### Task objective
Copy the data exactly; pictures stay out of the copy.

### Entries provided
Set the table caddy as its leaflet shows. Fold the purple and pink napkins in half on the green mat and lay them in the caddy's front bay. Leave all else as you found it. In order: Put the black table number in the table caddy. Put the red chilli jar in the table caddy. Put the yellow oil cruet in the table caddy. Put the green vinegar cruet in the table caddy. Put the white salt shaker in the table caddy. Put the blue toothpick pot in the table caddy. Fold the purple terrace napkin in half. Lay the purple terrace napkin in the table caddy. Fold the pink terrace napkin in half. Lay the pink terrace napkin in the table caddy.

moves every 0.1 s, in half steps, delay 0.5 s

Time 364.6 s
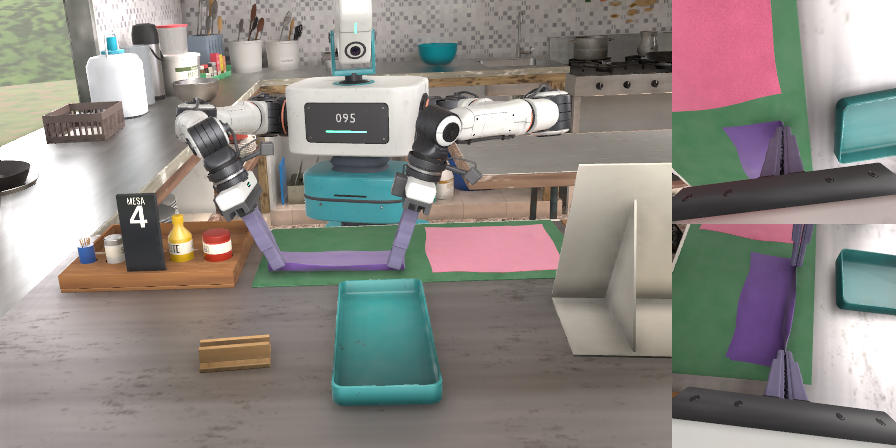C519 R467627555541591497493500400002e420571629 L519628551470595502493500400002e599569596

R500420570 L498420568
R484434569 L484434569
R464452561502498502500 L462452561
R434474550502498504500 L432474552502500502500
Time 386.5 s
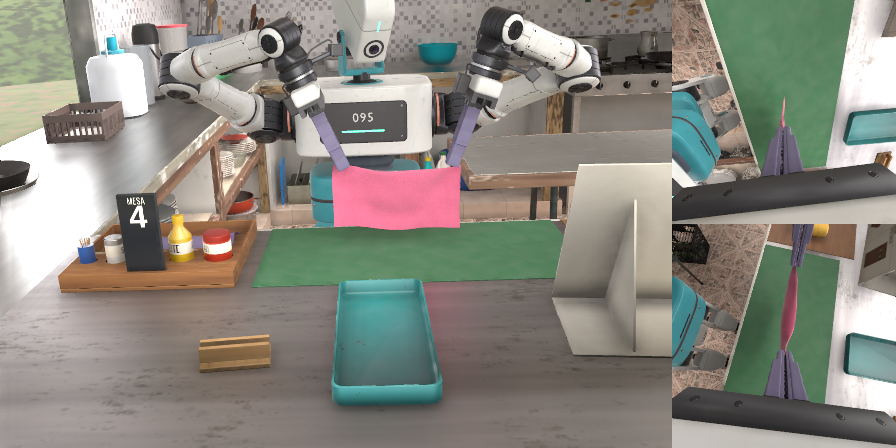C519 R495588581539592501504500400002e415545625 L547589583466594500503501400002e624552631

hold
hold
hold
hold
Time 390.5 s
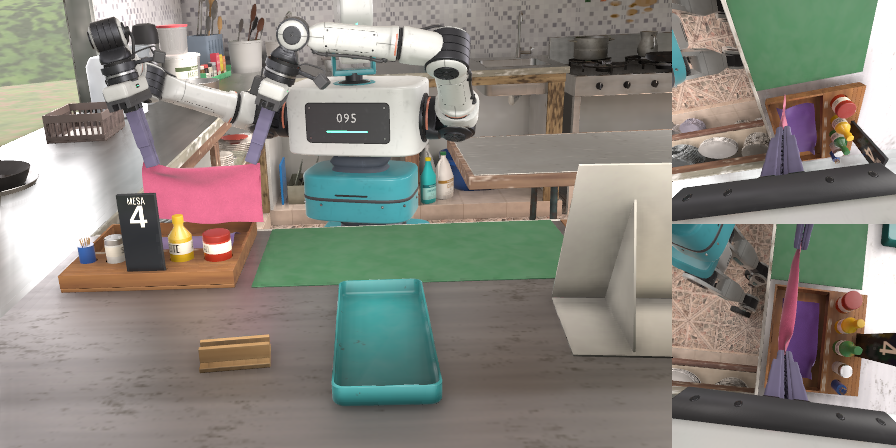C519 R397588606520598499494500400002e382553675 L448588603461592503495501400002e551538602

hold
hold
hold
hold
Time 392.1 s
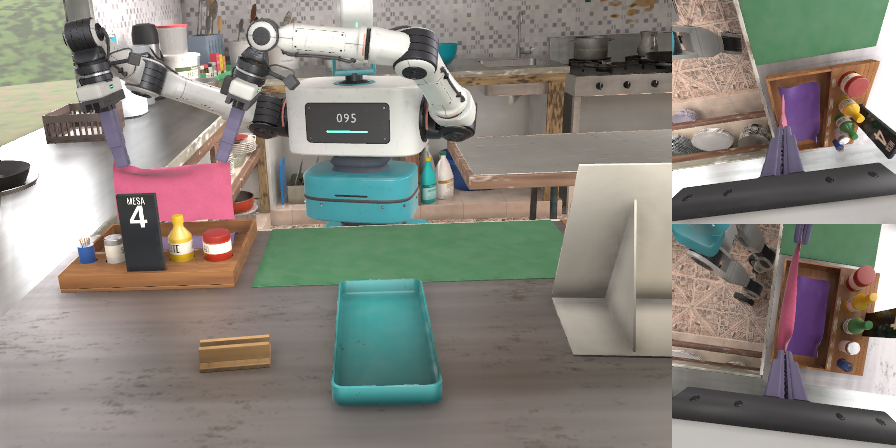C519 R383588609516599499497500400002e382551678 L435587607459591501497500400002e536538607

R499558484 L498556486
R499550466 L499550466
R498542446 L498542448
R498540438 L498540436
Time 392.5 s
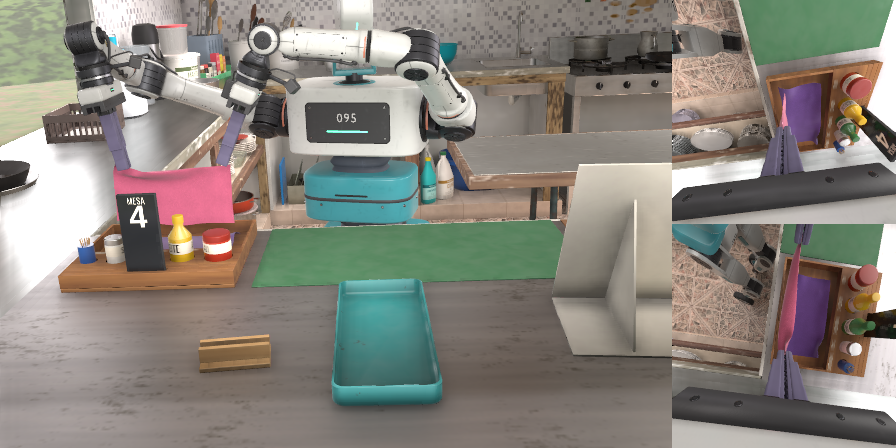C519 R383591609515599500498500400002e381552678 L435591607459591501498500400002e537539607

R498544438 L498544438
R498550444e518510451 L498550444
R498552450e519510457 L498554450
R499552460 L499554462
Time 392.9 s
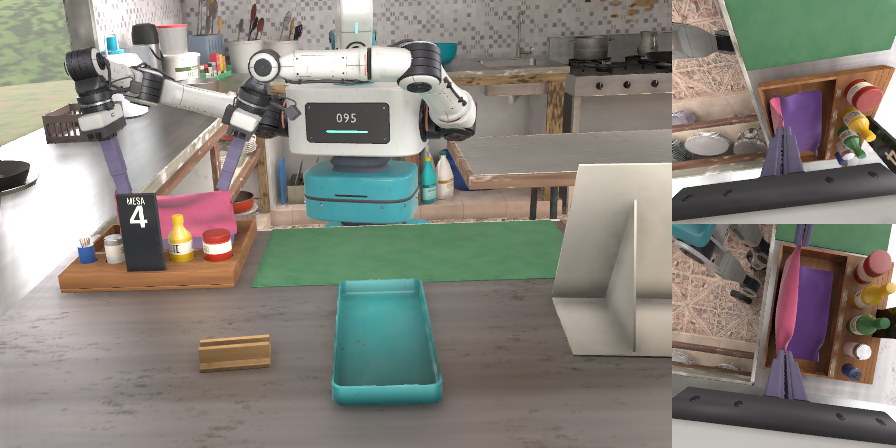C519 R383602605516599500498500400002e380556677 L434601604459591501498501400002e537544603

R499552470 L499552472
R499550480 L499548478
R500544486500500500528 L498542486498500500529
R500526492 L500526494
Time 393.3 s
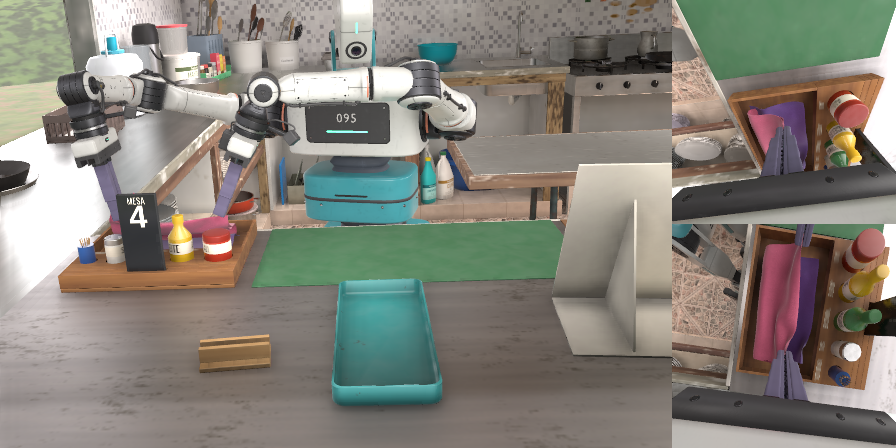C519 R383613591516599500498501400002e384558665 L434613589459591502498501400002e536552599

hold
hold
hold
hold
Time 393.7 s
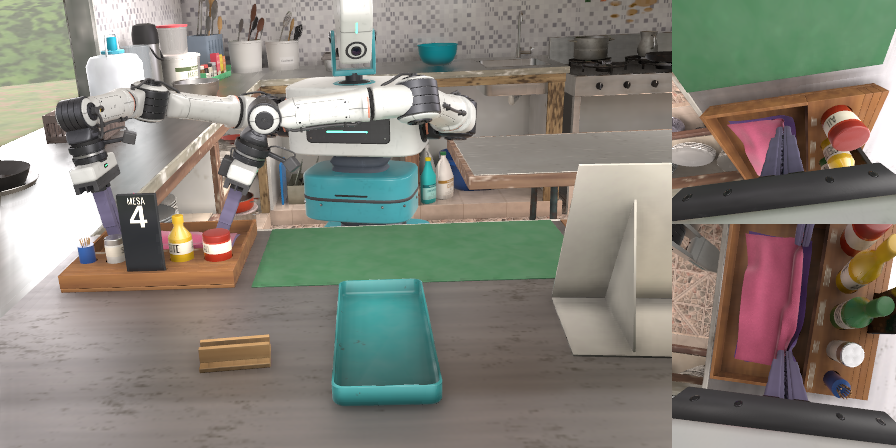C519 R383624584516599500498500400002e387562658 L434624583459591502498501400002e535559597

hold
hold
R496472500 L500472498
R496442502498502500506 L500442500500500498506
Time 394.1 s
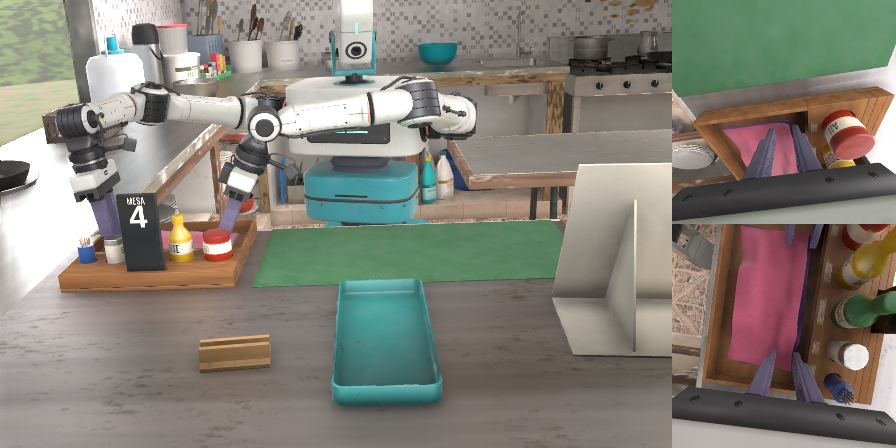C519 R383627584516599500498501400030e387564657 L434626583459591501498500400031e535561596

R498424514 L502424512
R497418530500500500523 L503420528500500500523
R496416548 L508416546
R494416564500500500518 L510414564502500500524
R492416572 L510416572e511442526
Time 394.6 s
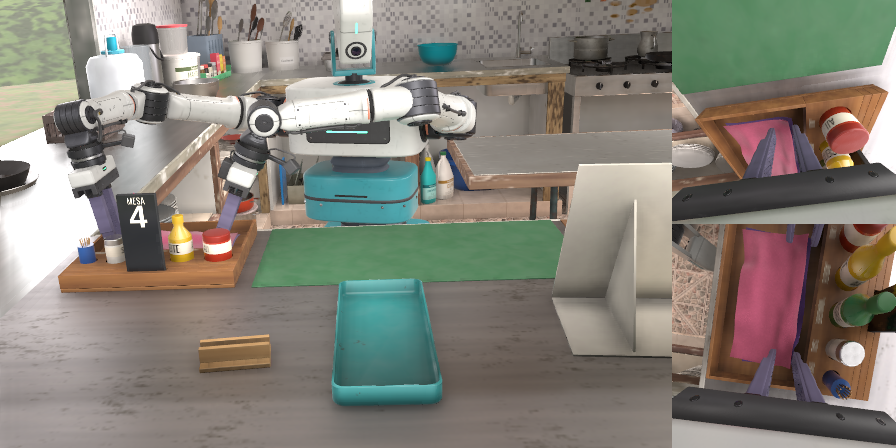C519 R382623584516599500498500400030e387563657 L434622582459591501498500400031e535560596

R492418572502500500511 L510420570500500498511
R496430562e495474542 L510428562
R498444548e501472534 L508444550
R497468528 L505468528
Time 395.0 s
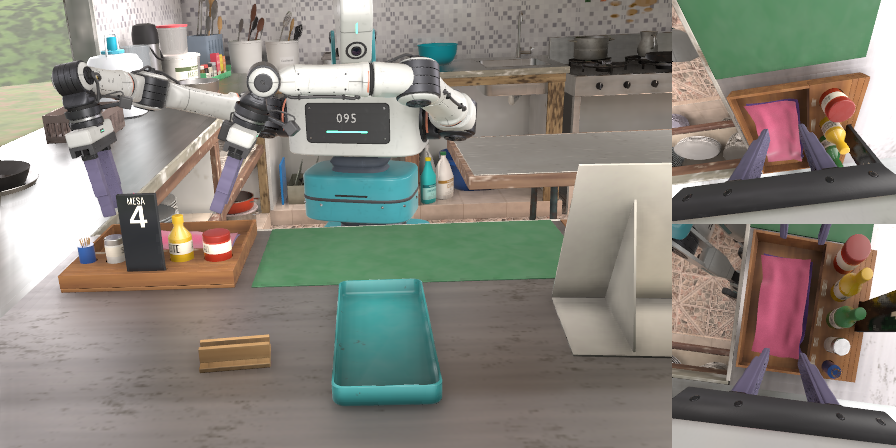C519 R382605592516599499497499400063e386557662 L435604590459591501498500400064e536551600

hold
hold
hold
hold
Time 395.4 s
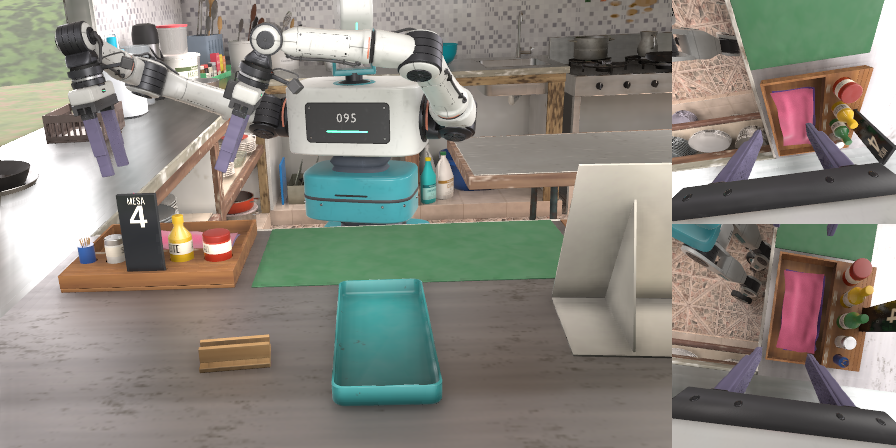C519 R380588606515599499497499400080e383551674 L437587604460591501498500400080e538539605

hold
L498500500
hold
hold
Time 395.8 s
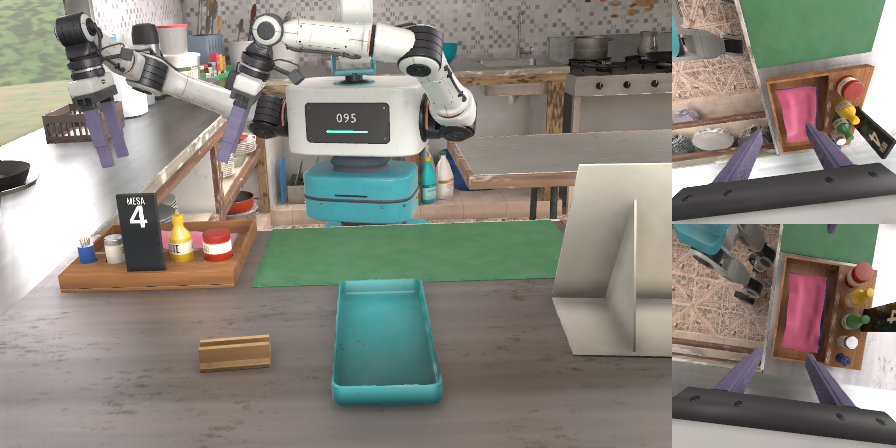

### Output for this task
Set the table caddy as its leaflet shows. Fold the purple and pink napkins in half on the green mat and lay them in the caddy's front bay. Leave all else as you found it. In order: Put the black table number in the table caddy. Put the red chilli jar in the table caddy. Put the yellow oil cruet in the table caddy. Put the green vinegar cruet in the table caddy. Put the white salt shaker in the table caddy. Put the blue toothpick pot in the table caddy. Fold the purple terrace napkin in half. Lay the purple terrace napkin in the table caddy. Fold the pink terrace napkin in half. Lay the pink terrace napkin in the table caddy.

moves every 0.1 s, in half steps, delay 0.5 s

Time 364.6 s
C519 R467627555541591497493500400002e420571629 L519628551470595502493500400002e599569596

R500420570 L498420568
R484434569 L484434569
R464452561502498502500 L462452561
R434474550502498504500 L432474552502500502500
Time 386.5 s
C519 R495588581539592501504500400002e415545625 L547589583466594500503501400002e624552631

hold
hold
hold
hold
Time 390.5 s
C519 R397588606520598499494500400002e382553675 L448588603461592503495501400002e551538602

hold
hold
hold
hold
Time 392.1 s
C519 R383588609516599499497500400002e382551678 L435587607459591501497500400002e536538607

R499558484 L498556486
R499550466 L499550466
R498542446 L498542448
R498540438 L498540436
Time 392.5 s
C519 R383591609515599500498500400002e381552678 L435591607459591501498500400002e537539607

R498544438 L498544438
R498550444e518510451 L498550444
R498552450e519510457 L498554450
R499552460 L499554462
Time 392.9 s
C519 R383602605516599500498500400002e380556677 L434601604459591501498501400002e537544603

R499552470 L499552472
R499550480 L499548478
R500544486500500500528 L498542486498500500529
R500526492 L500526494
Time 393.3 s
C519 R383613591516599500498501400002e384558665 L434613589459591502498501400002e536552599

hold
hold
hold
hold
Time 393.7 s
C519 R383624584516599500498500400002e387562658 L434624583459591502498501400002e535559597

hold
hold
R496472500 L500472498
R496442502498502500506 L500442500500500498506
Time 394.1 s
C519 R383627584516599500498501400030e387564657 L434626583459591501498500400031e535561596

R498424514 L502424512
R497418530500500500523 L503420528500500500523
R496416548 L508416546
R494416564500500500518 L510414564502500500524
R492416572 L510416572e511442526
Time 394.6 s
C519 R382623584516599500498500400030e387563657 L434622582459591501498500400031e535560596

R492418572502500500511 L510420570500500498511
R496430562e495474542 L510428562
R498444548e501472534 L508444550
R497468528 L505468528
Time 395.0 s
C519 R382605592516599499497499400063e386557662 L435604590459591501498500400064e536551600

hold
hold
hold
hold
Time 395.4 s
C519 R380588606515599499497499400080e383551674 L437587604460591501498500400080e538539605

hold
L498500500
hold
hold
Time 395.8 s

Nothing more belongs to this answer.